Jetzt war es wieder so. Hinter der Tür zu ihrer Wohnung lauerte der Geist der Einsamkeit, das finstere Gespenst, das sich in der Leere der Gefühle und der Seelenkälte breit machte. Sie erschauerte. Das Gefühl der Angst zu überwinden, bedeutete einen heftigen Kampf.
Sepandar war fort. Sie hüllte sich ein in seine graue Strickjacke, die sie ihm nicht zurückgeben würde. Sie duftete nach ihm. Vielleicht konnte sie seine Abwesenheit so besser ertragen. Es war totenstill, bis auf das Ticken einer Uhr und das Tropfen des Wasserhahns in der Küche, den sie so lange schon hatte reparieren lassen wollen. Gleich morgen würde sie den Hausmeister anrufen und ihn bitten, sich darum zu kümmern.

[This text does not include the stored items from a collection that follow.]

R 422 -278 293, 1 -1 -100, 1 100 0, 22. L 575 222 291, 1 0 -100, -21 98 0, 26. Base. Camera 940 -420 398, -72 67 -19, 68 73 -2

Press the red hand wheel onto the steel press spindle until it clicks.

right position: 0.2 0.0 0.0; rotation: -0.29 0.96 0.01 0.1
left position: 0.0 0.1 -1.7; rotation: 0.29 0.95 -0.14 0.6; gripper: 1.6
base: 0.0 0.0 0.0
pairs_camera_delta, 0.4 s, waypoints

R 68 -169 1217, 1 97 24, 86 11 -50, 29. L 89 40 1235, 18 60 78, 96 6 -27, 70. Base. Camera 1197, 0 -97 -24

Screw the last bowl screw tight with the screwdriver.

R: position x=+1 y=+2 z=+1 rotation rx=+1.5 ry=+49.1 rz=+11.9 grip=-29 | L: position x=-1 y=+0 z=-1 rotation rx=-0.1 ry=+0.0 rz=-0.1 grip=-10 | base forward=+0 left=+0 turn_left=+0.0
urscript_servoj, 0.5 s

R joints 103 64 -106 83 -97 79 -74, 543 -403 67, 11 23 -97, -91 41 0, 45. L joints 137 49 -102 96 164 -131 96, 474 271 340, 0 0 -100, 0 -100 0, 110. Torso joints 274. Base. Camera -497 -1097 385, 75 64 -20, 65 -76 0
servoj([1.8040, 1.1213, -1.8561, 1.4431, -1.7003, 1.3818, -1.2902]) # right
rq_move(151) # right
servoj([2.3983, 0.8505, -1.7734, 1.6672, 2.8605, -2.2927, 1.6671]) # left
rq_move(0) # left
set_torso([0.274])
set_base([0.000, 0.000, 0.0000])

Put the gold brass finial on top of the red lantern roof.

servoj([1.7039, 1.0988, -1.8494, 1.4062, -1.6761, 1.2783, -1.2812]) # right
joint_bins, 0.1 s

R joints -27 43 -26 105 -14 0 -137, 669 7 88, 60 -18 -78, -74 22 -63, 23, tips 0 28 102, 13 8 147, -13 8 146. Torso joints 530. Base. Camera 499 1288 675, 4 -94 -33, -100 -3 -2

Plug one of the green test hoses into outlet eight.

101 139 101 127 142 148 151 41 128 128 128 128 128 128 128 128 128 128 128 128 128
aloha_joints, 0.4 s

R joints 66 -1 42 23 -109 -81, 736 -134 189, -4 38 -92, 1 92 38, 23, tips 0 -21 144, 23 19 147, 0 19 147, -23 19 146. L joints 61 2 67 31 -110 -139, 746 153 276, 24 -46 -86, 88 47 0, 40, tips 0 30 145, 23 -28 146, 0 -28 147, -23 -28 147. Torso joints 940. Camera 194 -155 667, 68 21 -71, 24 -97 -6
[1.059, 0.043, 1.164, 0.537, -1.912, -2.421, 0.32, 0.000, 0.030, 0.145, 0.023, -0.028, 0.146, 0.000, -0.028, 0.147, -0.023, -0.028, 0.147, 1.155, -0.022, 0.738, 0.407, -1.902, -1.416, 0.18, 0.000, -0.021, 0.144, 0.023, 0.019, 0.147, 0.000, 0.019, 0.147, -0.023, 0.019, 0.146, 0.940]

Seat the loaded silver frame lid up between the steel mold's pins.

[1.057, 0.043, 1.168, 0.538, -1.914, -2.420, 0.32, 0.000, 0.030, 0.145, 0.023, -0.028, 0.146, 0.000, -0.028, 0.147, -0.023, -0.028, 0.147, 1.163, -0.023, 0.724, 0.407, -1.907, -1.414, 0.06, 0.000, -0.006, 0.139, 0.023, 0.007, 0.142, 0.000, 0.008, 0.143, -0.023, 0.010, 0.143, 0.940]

Sepandar war fort. Er hatte es mit ihr nicht ausgehalten. Er fühlte sich nicht wohl an ihrer Seite. Seine Unsicherheit hatte ihn krank gemacht. Sie hatte ihn krank gemacht. ›Die Krankheit des Einen in einer Beziehung ist der Andere‹, hatte der Therapeut gesagt. Ihre Liebe zu ihm war aufrichtig, aber sie reichte nicht aus. Sie reichte einfach nicht aus.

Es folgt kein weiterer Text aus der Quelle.